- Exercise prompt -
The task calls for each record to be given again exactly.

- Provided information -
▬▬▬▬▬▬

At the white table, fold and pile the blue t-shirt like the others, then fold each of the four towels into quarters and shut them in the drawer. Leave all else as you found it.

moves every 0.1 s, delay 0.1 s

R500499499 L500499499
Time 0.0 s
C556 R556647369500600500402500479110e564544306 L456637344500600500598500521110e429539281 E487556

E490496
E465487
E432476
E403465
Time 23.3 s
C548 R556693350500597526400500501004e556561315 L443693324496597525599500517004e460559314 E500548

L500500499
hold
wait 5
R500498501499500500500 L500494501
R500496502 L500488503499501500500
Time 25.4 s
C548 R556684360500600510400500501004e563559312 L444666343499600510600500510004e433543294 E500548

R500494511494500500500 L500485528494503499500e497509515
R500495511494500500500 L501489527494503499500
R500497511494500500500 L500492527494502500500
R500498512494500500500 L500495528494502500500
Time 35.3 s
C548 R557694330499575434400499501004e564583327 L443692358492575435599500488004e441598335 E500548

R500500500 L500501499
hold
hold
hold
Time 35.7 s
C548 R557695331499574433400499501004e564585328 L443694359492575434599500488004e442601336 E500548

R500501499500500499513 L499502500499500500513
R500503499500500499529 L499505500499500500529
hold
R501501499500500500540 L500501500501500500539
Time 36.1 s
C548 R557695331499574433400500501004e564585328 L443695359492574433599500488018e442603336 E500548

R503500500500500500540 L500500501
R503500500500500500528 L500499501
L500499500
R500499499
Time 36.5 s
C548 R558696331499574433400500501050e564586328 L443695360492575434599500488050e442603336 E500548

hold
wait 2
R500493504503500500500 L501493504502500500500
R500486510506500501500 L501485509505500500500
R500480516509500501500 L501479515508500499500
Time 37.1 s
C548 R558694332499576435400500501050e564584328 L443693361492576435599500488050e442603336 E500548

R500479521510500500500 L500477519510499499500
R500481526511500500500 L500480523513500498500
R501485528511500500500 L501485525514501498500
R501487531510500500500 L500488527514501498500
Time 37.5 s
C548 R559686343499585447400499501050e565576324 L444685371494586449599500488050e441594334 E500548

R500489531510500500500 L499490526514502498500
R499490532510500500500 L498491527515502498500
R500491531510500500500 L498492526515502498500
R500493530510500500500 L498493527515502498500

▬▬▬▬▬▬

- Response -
At the white table, fold and pile the blue t-shirt like the others, then fold each of the four towels into quarters and shut them in the drawer. Leave all else as you found it.

moves every 0.1 s, delay 0.1 s

R500499499 L500499499
Time 0.0 s
C556 R556647369500600500402500479110e564544306 L456637344500600500598500521110e429539281 E487556

E490496
E465487
E432476
E403465
Time 23.3 s
C548 R556693350500597526400500501004e556561315 L443693324496597525599500517004e460559314 E500548

L500500499
hold
wait 5
R500498501499500500500 L500494501
R500496502 L500488503499501500500
Time 25.4 s
C548 R556684360500600510400500501004e563559312 L444666343499600510600500510004e433543294 E500548

R500494511494500500500 L500485528494503499500e497509515
R500495511494500500500 L501489527494503499500
R500497511494500500500 L500492527494502500500
R500498512494500500500 L500495528494502500500
Time 35.3 s
C548 R557694330499575434400499501004e564583327 L443692358492575435599500488004e441598335 E500548

R500500500 L500501499
hold
hold
hold
Time 35.7 s
C548 R557695331499574433400499501004e564585328 L443694359492575434599500488004e442601336 E500548

R500501499500500499513 L499502500499500500513
R500503499500500499529 L499505500499500500529
hold
R501501499500500500540 L500501500501500500539
Time 36.1 s
C548 R557695331499574433400500501004e564585328 L443695359492574433599500488018e442603336 E500548

R503500500500500500540 L500500501
R503500500500500500528 L500499501
L500499500
R500499499
Time 36.5 s
C548 R558696331499574433400500501050e564586328 L443695360492575434599500488050e442603336 E500548

hold
wait 2
R500493504503500500500 L501493504502500500500
R500486510506500501500 L501485509505500500500
R500480516509500501500 L501479515508500499500
Time 37.1 s
C548 R558694332499576435400500501050e564584328 L443693361492576435599500488050e442603336 E500548

R500479521510500500500 L500477519510499499500
R500481526511500500500 L500480523513500498500
R501485528511500500500 L501485525514501498500
R501487531510500500500 L500488527514501498500
Time 37.5 s
C548 R559686343499585447400499501050e565576324 L444685371494586449599500488050e441594334 E500548

R500489531510500500500 L499490526514502498500
R499490532510500500500 L498491527515502498500
R500491531510500500500 L498492526515502498500
R500493530510500500500 L498493527515502498500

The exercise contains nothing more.